The incumbent Ministers of Finance took part with Tanzania represented by the Minister of Finance and Planning Mwigulu Nchemba.

Mrs. Betty Maina, Chairperson of the EAC Council of Ministers, said the decision will benefit the region’s industrialization drive.


“The new tariff will also protect consumer welfare on products for which the region is a net importer,” said Ms. Maina, Kenya’s Cabinet Secretary for Trade, Industrialization and Business Development.

EAC General Secretary Peter Mathuki said the new tariff would encourage local manufacturing and safeguard locally produced products.

“It is also a positive step towards realizing the benefits of the African Continental Free Trade Area (AfCFTA),” he said.

This, he noted, would boost intra-regional trade in the long run “by encouraging local manufacturing, value addition and industrialization.”

The CET is one of the key instruments of the customs union pillar which justifies regional integration through uniform treatment of goods imported from third parties.

Among the tariff lines of this fourth tranche are; dairy and meat products, cereals, cotton and textiles, iron and steel, edible oils, beverages and spirits.

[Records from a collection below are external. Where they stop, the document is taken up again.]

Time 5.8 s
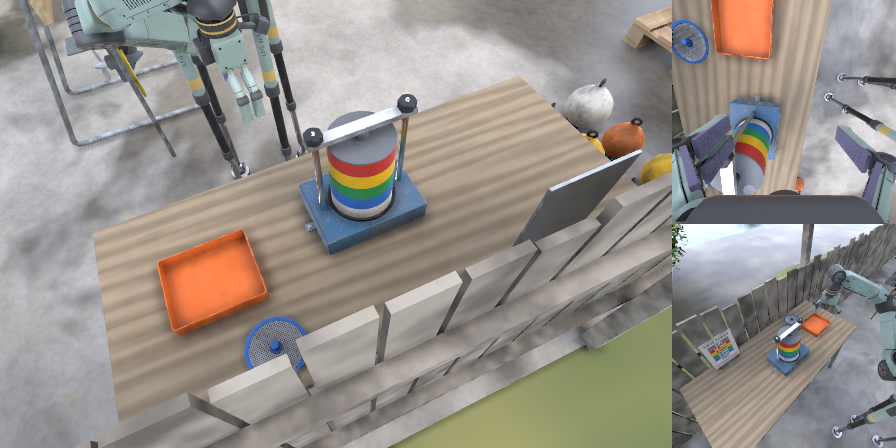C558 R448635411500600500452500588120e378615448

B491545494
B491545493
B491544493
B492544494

Also, there are furniture, leather goods, fresh cut flowers, fruits and nuts, sugar and confectionery, coffee, tea and spices.

There are also textiles and clothing, headwear, ceramics and paintings, among others. Ministers agreed that the maximum tariff band at 35% was “the most appropriate rate”.

It also appeared that the revised CET will respond to requests for suspension of application which distort the CET which was applied in 2005.

The EAC CET is currently structured in three tranches of 25% for finished goods, 10% for intermediate goods and 0% for raw materials and capital goods.

Tariffs that were applied when the EAC Customs Union protocol came into force in 2005 were last revised in 2020.

The East African Business Council (EABC), an umbrella body of private sector associations based here, welcomed the move.

Besides safeguarding locally produced goods, the proposed CET will attract new investment to the region.

An analysis carried out by both the EABC and the EAC indicates that Partner States will benefit from an increase in revenue generation of 5.5%.

The analysis further shows that if implemented, the new CET will boost intra-EAC trade, which currently stands at $18.9 million.